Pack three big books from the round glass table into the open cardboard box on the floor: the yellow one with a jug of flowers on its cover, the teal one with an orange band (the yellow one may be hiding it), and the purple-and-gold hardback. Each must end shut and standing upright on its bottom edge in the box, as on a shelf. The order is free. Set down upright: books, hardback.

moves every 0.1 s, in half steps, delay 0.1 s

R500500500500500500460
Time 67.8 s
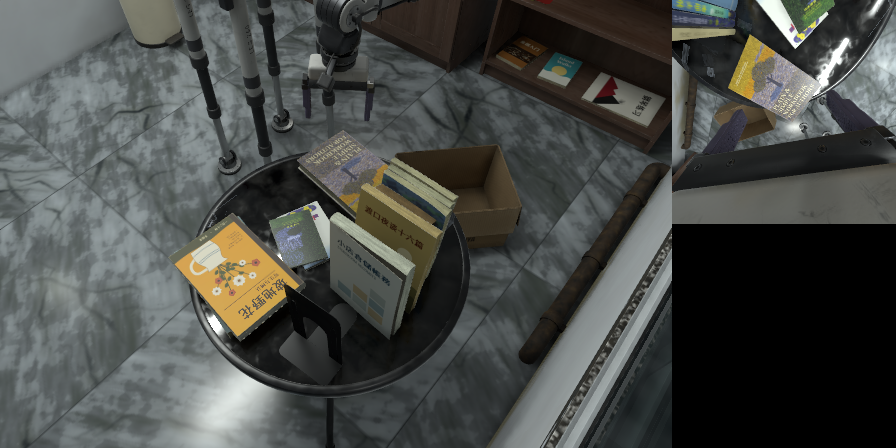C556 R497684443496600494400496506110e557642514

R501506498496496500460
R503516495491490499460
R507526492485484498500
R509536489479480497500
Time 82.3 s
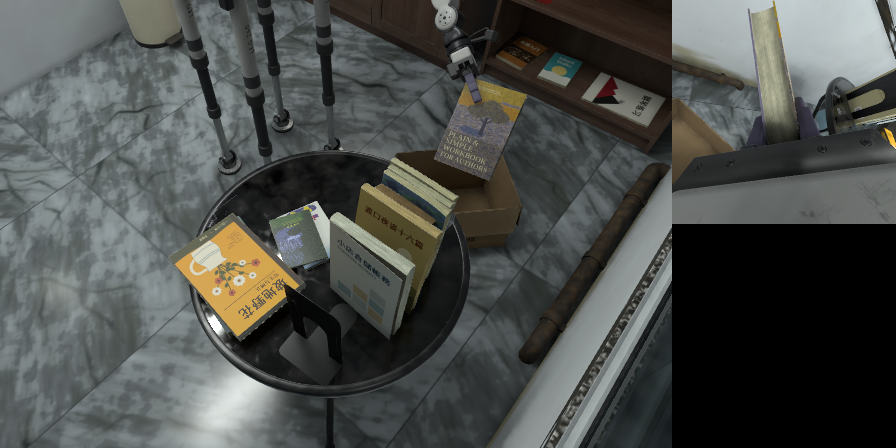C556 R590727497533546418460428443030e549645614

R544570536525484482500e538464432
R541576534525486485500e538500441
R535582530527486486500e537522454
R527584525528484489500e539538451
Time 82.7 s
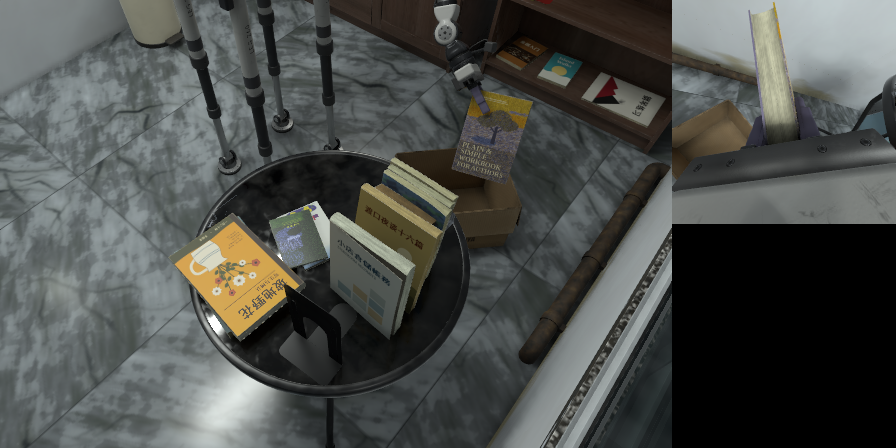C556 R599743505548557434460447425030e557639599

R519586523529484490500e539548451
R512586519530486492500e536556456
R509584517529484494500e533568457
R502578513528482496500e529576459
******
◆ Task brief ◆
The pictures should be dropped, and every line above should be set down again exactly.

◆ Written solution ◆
Pack three big books from the round glass table into the open cardboard box on the floor: the yellow one with a jug of flowers on its cover, the teal one with an orange band (the yellow one may be hiding it), and the purple-and-gold hardback. Each must end shut and standing upright on its bottom edge in the box, as on a shelf. The order is free. Set down upright: books, hardback.

moves every 0.1 s, in half steps, delay 0.1 s

R500500500500500500460
Time 67.8 s
C556 R497684443496600494400496506110e557642514

R501506498496496500460
R503516495491490499460
R507526492485484498500
R509536489479480497500
Time 82.3 s
C556 R590727497533546418460428443030e549645614

R544570536525484482500e538464432
R541576534525486485500e538500441
R535582530527486486500e537522454
R527584525528484489500e539538451
Time 82.7 s
C556 R599743505548557434460447425030e557639599

R519586523529484490500e539548451
R512586519530486492500e536556456
R509584517529484494500e533568457
R502578513528482496500e529576459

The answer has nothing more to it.